Gold, of course, is always good for a nice price, and this native gold from Mineral Exploration Services at Lehigh Minerals is no exception. But we're still only at 4 figures.

Next, I was off to see Jordi Fabre at Fabre Minerals, one of Spain's premier dealers.

He had some really beautiful items, including this aquamarine in the high 4 figures.

Another nice piece was this rhodochrosite from the classic location of the Sweet Home Mine, from Isaias Casanova at IC Minerals. Amazing color!

To get to 5 figures, I went to Matrix India, where M. F. Makki had this really gigantic green apophyllite on stilbite from Momin Akhada, near Rahuri, Ahmednagar District, Maharashtra State, India. These deposits are often found when wells are being dug.

It's hard to tell from the photo, but this specimen is the size of a small refrigerator!

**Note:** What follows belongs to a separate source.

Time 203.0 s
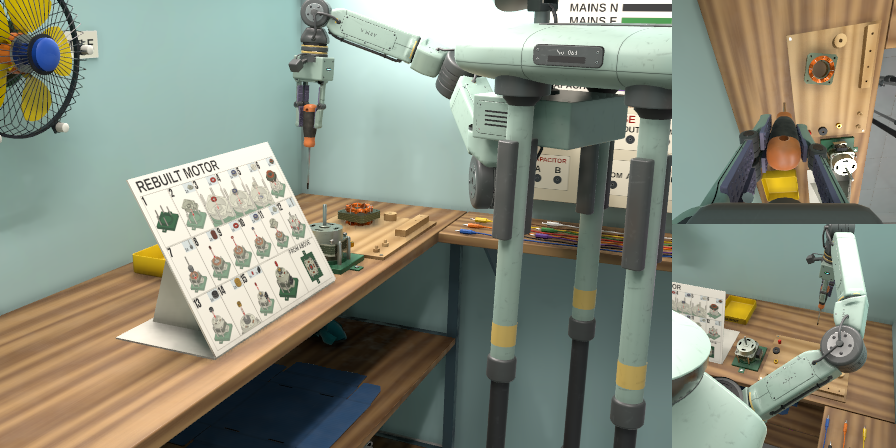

But to get to 6 figures, I had to go to Ausrox, where an amazing Pakistani aquamarine was on sale for $100,000. A little out of my price range!

Whew, all those expensive minerals have me exhausted. Now it's time to go see some rare ones.

The goal of the species collector is to have an example of every known mineral. Since there are more than 4,000 minerals currently known, with dozens of new ones found each year, this can be a real challenge. Luckily, at Tucson there are people to help.

Tony Nikischer runs Excalibur Mineral Corporation. He brought over 3100 different species to Tucson, and was kind enough to let me look through his flats of rare minerals. He also does mineral analysis, and edits Mineral News. There's even a mineral named after him! Here's his smiling face:

And another nice gentleman is Dr. Jaroslav Hyršl, co-author of the wonderful reference book Minerals and Their Localities. He's also got lots of rare species, mostly from Europe, and is very knowledgeable and friendly.